Bonne nouvelle pour les agriculteurs africains ! L’Organisation des Nations Unies pour l’alimentation et l’agriculture (FAO) a annoncée jeudi 24 avril 2014 que les scientifiques ont enfin déchiffré le code génétique de la mouche tsé-tsé hématophage.

Une découverte qui suscite de l’espoir chez des millions d’éleveurs et d’agriculteurs d’Afrique subsaharienne, dans la mesure où elle contribuera aux efforts futurs de lutte contre l’une des maladies les plus dévastatrices du bétail dans cette zone du continent.

Cela permettra ainsi aux scientifiques d’approfondir les gènes de la mouche et leurs fonctions, ouvrant ainsi la voie à de nouveaux moyens de lutter contre l’insecte ravageur.

A en croire la FAO, avant de parvenir à ce résultat, le génome de la mouche tsé-tsé a été séquencé et annoté durant une collaboration internationale qui a duré 10 ans, faisant intervenir le Laboratoire de lutte contre les insectes ravageurs, géré conjointement par la FAO et l’Agence internationale de l’énergie atomique (AIEA) à Vienne.
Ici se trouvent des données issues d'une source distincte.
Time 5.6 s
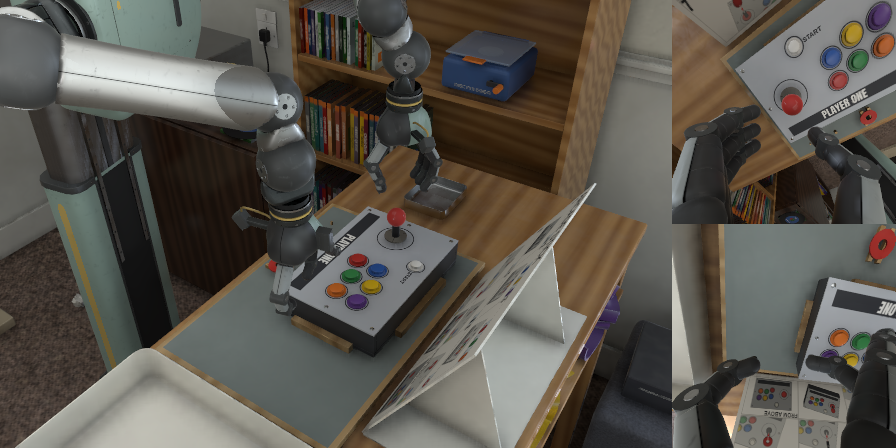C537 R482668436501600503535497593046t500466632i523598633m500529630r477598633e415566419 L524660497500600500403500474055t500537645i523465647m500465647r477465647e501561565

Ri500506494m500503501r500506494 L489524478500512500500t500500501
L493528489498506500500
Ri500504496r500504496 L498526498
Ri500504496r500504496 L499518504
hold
Circonscrite à l’Afrique, la mouche tsé-tsé est le vecteur de parasites unicellulaires à l’origine de la trypanosomiase (ou nagana) une maladie souvent mortelle qui touche quelque 3 millions de bovins dans la région chaque année, entraînant des coûts massifs pour les agriculteurs et la sécurité alimentaire.

La maladie se traduit par un état débilitant chronique qui provoque une baisse de la fertilité et une perte de poids, et par conséquent, une production réduite de viande et de lait, tout en affaiblissant les animaux au point qu’ils ne peuvent plus servir ni aux labours ni au transport, ce qui se répercute sur la production agricole.
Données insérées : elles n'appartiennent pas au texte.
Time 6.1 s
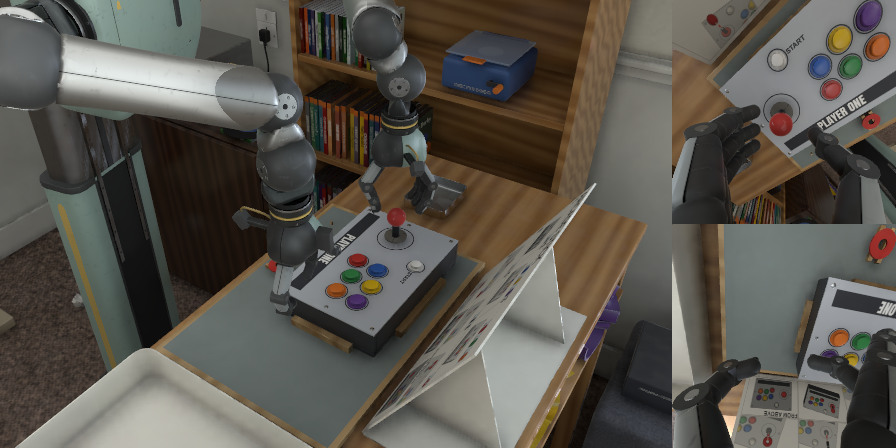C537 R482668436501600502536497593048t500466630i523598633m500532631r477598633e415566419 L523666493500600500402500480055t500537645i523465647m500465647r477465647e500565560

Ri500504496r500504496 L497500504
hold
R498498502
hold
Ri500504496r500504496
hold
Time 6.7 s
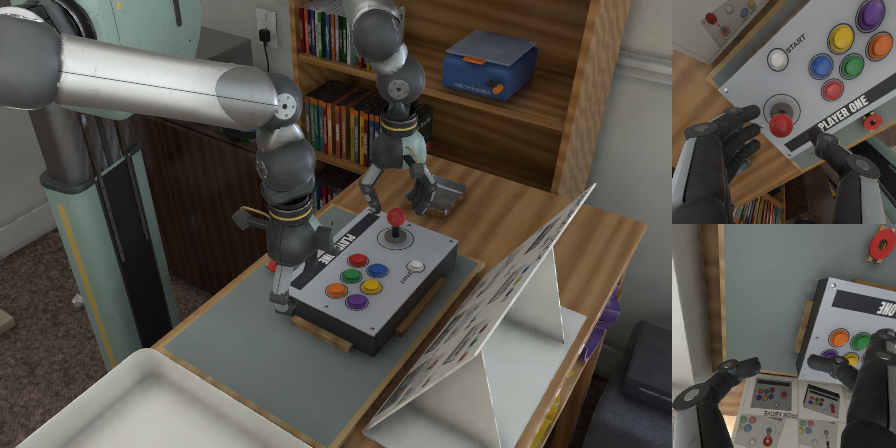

La piqûre de la mouche tsé-tsé chez l’homme peut provoquer la maladie du sommeil qui peut s’avérer fatale si elle n’est pas traitée.

Il est à souligner qu’aucun vaccin n’existe pour le bétail ni pour l’homme car le parasite est capable de déjouer le système immunitaire des mammifères. Dès lors, les méthodes de lutte sont principalement des pièges à tsé-tsé, des traitements pesticides et des stratégies d’introduction de mâles stériles.